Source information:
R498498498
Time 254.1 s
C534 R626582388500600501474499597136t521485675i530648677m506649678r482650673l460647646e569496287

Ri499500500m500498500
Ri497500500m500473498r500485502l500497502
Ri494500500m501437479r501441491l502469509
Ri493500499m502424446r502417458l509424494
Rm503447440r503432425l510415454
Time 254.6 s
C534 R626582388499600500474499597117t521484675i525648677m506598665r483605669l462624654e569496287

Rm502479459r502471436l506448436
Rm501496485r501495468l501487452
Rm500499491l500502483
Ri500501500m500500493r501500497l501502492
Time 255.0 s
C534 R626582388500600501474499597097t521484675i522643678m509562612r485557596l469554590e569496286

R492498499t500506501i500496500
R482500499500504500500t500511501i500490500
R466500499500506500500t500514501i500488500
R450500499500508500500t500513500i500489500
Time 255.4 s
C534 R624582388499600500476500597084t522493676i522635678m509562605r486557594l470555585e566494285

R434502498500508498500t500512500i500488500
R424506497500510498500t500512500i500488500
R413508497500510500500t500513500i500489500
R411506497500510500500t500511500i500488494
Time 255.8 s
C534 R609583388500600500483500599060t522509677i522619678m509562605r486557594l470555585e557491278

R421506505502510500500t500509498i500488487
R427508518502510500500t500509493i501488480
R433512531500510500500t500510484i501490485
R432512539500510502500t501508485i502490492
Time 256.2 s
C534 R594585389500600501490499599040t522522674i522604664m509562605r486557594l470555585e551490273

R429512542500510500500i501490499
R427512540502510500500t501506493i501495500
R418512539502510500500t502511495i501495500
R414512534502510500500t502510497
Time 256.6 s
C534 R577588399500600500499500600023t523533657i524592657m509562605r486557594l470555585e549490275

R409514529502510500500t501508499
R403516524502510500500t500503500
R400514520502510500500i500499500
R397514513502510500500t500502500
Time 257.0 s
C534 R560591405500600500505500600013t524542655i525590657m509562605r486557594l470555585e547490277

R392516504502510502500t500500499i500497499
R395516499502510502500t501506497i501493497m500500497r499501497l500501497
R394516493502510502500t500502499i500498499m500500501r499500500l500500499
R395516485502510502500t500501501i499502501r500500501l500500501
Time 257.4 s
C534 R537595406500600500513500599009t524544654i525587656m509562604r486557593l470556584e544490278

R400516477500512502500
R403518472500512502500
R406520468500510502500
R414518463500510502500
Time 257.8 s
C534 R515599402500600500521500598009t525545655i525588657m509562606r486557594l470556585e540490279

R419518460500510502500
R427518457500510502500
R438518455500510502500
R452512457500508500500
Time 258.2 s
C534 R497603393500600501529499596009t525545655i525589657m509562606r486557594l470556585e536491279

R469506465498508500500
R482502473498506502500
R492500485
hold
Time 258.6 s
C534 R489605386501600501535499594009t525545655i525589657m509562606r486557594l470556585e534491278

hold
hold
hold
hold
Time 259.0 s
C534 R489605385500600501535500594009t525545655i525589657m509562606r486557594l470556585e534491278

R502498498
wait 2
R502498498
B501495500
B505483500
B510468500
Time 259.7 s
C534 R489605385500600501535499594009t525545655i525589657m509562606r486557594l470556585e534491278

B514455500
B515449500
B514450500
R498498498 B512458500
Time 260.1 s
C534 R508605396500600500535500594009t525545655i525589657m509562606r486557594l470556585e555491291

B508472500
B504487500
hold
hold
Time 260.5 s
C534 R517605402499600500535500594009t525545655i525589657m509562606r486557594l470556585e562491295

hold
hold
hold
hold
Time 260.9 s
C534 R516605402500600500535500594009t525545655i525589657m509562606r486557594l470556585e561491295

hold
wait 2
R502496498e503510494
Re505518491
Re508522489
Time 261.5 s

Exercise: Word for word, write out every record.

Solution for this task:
R498498498
Time 254.1 s
C534 R626582388500600501474499597136t521485675i530648677m506649678r482650673l460647646e569496287

Ri499500500m500498500
Ri497500500m500473498r500485502l500497502
Ri494500500m501437479r501441491l502469509
Ri493500499m502424446r502417458l509424494
Rm503447440r503432425l510415454
Time 254.6 s
C534 R626582388499600500474499597117t521484675i525648677m506598665r483605669l462624654e569496287

Rm502479459r502471436l506448436
Rm501496485r501495468l501487452
Rm500499491l500502483
Ri500501500m500500493r501500497l501502492
Time 255.0 s
C534 R626582388500600501474499597097t521484675i522643678m509562612r485557596l469554590e569496286

R492498499t500506501i500496500
R482500499500504500500t500511501i500490500
R466500499500506500500t500514501i500488500
R450500499500508500500t500513500i500489500
Time 255.4 s
C534 R624582388499600500476500597084t522493676i522635678m509562605r486557594l470555585e566494285

R434502498500508498500t500512500i500488500
R424506497500510498500t500512500i500488500
R413508497500510500500t500513500i500489500
R411506497500510500500t500511500i500488494
Time 255.8 s
C534 R609583388500600500483500599060t522509677i522619678m509562605r486557594l470555585e557491278

R421506505502510500500t500509498i500488487
R427508518502510500500t500509493i501488480
R433512531500510500500t500510484i501490485
R432512539500510502500t501508485i502490492
Time 256.2 s
C534 R594585389500600501490499599040t522522674i522604664m509562605r486557594l470555585e551490273

R429512542500510500500i501490499
R427512540502510500500t501506493i501495500
R418512539502510500500t502511495i501495500
R414512534502510500500t502510497
Time 256.6 s
C534 R577588399500600500499500600023t523533657i524592657m509562605r486557594l470555585e549490275

R409514529502510500500t501508499
R403516524502510500500t500503500
R400514520502510500500i500499500
R397514513502510500500t500502500
Time 257.0 s
C534 R560591405500600500505500600013t524542655i525590657m509562605r486557594l470555585e547490277

R392516504502510502500t500500499i500497499
R395516499502510502500t501506497i501493497m500500497r499501497l500501497
R394516493502510502500t500502499i500498499m500500501r499500500l500500499
R395516485502510502500t500501501i499502501r500500501l500500501
Time 257.4 s
C534 R537595406500600500513500599009t524544654i525587656m509562604r486557593l470556584e544490278

R400516477500512502500
R403518472500512502500
R406520468500510502500
R414518463500510502500
Time 257.8 s
C534 R515599402500600500521500598009t525545655i525588657m509562606r486557594l470556585e540490279

R419518460500510502500
R427518457500510502500
R438518455500510502500
R452512457500508500500
Time 258.2 s
C534 R497603393500600501529499596009t525545655i525589657m509562606r486557594l470556585e536491279

R469506465498508500500
R482502473498506502500
R492500485
hold
Time 258.6 s
C534 R489605386501600501535499594009t525545655i525589657m509562606r486557594l470556585e534491278

hold
hold
hold
hold
Time 259.0 s
C534 R489605385500600501535500594009t525545655i525589657m509562606r486557594l470556585e534491278

R502498498
wait 2
R502498498
B501495500
B505483500
B510468500
Time 259.7 s
C534 R489605385500600501535499594009t525545655i525589657m509562606r486557594l470556585e534491278

B514455500
B515449500
B514450500
R498498498 B512458500
Time 260.1 s
C534 R508605396500600500535500594009t525545655i525589657m509562606r486557594l470556585e555491291

B508472500
B504487500
hold
hold
Time 260.5 s
C534 R517605402499600500535500594009t525545655i525589657m509562606r486557594l470556585e562491295

hold
hold
hold
hold
Time 260.9 s
C534 R516605402500600500535500594009t525545655i525589657m509562606r486557594l470556585e561491295

hold
wait 2
R502496498e503510494
Re505518491
Re508522489
Time 261.5 s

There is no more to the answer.